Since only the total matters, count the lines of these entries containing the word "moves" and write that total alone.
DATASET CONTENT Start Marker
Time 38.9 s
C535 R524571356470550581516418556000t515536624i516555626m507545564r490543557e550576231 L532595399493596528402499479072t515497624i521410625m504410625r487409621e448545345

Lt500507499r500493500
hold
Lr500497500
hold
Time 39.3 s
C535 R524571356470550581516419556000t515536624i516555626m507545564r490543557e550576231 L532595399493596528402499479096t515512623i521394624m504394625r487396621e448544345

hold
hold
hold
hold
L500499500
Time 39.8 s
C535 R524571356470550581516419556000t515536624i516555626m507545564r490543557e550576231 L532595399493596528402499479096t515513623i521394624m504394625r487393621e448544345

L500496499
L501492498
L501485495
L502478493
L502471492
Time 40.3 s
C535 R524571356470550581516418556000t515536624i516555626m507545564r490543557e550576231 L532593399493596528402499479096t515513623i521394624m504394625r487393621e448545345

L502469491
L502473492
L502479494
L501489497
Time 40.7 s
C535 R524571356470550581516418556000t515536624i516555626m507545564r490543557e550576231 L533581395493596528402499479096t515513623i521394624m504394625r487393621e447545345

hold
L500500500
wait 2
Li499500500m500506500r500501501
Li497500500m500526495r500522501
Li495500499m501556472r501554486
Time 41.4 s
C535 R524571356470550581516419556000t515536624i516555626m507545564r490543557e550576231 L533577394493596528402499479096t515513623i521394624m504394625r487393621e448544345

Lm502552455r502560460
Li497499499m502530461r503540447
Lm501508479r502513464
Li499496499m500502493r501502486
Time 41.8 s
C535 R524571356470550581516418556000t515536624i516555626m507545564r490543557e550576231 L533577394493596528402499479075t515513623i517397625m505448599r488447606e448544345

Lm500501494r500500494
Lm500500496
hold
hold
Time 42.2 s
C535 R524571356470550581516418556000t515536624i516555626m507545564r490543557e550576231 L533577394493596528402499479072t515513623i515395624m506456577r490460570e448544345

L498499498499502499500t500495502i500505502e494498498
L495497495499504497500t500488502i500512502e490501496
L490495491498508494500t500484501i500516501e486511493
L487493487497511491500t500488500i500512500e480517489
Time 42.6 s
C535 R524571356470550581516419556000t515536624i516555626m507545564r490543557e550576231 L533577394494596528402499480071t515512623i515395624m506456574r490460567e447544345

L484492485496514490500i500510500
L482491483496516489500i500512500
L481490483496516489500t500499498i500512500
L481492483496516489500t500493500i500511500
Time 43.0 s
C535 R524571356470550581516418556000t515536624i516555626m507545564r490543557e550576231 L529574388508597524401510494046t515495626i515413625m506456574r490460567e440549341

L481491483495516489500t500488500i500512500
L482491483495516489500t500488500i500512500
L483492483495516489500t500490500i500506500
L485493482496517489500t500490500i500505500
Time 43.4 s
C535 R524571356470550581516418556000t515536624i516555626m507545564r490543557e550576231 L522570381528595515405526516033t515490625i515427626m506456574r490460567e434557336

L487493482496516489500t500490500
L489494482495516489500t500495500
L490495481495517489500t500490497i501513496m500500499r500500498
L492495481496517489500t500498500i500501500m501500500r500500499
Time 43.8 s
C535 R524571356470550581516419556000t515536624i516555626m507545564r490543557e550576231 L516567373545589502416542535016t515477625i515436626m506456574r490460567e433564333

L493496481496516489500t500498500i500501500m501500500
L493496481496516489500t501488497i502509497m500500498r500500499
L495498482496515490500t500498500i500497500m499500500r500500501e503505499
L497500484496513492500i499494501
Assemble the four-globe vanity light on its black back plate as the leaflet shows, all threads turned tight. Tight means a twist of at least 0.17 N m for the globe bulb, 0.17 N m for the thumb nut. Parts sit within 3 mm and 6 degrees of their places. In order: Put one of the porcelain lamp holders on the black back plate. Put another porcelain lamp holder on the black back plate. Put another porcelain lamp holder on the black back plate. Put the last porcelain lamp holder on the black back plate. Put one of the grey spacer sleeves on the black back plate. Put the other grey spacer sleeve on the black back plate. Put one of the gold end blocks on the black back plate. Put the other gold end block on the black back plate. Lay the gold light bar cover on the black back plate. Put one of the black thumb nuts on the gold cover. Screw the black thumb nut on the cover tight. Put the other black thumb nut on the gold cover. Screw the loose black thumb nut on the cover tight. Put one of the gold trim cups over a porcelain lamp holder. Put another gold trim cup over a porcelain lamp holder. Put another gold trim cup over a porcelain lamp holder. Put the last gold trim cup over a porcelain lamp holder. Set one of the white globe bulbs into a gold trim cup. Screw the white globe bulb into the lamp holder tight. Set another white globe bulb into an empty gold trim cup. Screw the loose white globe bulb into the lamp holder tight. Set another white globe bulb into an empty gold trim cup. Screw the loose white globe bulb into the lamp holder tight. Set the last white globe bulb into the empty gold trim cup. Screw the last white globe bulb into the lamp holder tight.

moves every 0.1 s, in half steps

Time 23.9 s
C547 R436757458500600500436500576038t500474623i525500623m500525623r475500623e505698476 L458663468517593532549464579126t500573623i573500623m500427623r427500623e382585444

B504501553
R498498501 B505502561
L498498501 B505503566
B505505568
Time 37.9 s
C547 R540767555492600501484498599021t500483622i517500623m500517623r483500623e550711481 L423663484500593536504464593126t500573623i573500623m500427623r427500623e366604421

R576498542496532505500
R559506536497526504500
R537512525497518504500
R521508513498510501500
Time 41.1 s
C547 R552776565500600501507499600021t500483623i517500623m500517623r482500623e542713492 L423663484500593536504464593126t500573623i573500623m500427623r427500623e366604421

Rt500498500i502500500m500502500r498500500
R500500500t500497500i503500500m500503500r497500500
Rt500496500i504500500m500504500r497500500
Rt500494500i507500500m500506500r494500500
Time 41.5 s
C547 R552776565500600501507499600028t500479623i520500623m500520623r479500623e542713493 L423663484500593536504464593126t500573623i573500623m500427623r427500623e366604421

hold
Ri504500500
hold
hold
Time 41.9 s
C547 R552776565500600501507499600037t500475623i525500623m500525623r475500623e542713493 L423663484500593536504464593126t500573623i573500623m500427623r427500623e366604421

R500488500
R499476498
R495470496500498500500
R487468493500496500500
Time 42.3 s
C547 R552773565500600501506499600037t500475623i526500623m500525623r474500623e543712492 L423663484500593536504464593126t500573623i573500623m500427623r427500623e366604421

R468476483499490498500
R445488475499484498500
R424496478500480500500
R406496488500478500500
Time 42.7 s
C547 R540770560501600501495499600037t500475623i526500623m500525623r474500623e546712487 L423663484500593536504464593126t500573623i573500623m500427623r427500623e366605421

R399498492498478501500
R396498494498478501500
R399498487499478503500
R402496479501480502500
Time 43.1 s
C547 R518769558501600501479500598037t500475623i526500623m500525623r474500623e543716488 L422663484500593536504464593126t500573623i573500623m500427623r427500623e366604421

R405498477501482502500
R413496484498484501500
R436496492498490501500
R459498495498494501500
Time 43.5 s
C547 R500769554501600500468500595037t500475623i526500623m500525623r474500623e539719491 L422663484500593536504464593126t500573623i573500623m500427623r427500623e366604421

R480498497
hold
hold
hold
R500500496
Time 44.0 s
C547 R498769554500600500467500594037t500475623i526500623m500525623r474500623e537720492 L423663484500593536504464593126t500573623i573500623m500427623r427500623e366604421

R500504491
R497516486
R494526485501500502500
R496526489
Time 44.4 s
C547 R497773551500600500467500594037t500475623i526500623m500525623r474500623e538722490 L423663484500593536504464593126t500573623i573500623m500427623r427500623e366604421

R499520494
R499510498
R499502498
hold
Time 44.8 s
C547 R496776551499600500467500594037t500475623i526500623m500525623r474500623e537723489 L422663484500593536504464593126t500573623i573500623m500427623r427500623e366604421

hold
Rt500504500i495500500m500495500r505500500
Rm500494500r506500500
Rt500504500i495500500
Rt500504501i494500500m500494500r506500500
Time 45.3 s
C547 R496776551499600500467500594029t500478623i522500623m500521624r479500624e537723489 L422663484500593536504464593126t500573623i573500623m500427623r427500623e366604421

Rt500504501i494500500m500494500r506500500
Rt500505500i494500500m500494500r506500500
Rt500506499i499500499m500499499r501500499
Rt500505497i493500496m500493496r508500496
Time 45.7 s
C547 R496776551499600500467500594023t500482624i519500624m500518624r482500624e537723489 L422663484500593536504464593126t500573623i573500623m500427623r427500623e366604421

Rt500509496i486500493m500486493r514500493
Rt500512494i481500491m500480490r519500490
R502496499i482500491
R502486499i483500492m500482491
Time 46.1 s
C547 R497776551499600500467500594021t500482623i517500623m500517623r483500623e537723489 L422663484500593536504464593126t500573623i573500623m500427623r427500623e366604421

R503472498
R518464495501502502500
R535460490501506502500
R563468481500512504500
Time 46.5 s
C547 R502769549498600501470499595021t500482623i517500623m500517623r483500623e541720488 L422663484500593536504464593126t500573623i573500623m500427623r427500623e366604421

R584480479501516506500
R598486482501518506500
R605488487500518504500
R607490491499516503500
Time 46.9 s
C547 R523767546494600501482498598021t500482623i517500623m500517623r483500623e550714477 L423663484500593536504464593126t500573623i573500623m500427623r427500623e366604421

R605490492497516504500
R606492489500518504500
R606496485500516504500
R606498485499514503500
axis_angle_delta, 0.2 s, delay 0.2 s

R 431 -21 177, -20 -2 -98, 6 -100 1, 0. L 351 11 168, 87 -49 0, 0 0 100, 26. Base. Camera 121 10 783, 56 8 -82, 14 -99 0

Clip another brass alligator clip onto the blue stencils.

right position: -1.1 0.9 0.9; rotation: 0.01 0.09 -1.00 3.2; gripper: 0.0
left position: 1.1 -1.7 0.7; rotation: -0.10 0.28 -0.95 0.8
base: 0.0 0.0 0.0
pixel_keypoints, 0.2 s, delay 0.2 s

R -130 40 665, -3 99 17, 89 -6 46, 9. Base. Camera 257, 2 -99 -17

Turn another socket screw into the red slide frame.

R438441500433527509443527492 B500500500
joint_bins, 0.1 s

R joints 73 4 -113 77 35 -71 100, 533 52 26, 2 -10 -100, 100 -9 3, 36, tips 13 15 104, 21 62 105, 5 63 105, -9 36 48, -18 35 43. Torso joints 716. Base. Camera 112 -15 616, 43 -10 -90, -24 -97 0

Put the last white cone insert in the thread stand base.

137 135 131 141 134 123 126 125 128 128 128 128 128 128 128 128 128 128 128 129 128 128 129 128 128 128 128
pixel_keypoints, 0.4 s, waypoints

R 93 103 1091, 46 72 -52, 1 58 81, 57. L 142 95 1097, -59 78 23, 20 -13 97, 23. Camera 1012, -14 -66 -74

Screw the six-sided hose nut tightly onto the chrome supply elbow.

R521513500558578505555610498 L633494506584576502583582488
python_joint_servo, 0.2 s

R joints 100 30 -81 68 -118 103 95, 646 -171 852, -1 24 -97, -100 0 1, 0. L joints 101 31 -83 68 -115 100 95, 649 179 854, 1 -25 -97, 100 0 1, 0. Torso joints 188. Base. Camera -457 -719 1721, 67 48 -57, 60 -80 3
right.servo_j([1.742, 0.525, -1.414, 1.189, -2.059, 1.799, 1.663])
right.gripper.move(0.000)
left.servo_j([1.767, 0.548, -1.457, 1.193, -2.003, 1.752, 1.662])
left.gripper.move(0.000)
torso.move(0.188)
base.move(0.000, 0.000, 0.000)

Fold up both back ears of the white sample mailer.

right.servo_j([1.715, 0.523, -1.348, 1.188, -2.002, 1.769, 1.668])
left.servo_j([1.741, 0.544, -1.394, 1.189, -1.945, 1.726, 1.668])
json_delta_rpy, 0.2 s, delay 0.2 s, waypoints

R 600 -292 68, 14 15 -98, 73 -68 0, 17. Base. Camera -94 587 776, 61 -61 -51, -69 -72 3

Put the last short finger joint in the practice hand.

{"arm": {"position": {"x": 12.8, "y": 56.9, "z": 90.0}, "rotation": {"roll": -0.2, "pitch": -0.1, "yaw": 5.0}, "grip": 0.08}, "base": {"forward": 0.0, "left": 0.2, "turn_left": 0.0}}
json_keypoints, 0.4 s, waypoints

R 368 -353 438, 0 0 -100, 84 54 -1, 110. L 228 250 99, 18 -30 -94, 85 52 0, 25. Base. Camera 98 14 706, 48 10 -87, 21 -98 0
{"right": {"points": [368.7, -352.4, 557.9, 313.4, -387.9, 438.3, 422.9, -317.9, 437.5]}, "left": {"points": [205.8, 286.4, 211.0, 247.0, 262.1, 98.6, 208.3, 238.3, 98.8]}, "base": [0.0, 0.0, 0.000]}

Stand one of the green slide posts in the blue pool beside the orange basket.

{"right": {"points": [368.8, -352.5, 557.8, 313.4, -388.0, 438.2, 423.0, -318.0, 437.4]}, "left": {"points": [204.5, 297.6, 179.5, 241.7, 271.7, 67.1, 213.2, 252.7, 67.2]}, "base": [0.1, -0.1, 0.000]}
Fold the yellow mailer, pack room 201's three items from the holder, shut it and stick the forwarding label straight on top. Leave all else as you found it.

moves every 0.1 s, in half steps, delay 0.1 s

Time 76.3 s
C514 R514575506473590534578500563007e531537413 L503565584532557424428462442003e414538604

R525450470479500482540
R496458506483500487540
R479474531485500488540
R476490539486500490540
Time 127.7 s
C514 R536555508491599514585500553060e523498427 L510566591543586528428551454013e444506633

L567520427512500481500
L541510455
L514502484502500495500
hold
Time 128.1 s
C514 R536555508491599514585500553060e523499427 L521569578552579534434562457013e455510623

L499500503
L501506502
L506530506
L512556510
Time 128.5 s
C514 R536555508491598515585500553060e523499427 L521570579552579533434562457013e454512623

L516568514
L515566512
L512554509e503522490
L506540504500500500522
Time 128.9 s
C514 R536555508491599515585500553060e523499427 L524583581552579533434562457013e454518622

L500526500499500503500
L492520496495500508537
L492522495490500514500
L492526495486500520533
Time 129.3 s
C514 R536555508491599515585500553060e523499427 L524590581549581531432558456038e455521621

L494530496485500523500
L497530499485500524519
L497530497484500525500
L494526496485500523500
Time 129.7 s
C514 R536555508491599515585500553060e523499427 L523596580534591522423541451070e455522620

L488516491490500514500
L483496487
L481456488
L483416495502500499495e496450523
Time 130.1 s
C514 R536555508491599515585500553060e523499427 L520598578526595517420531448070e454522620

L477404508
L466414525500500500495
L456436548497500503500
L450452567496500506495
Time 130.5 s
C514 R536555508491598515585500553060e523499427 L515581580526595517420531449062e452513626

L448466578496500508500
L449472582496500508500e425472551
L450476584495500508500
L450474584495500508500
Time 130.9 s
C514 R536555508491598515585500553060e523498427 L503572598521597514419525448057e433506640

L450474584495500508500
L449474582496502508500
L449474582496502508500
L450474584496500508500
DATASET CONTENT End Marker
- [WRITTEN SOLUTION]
2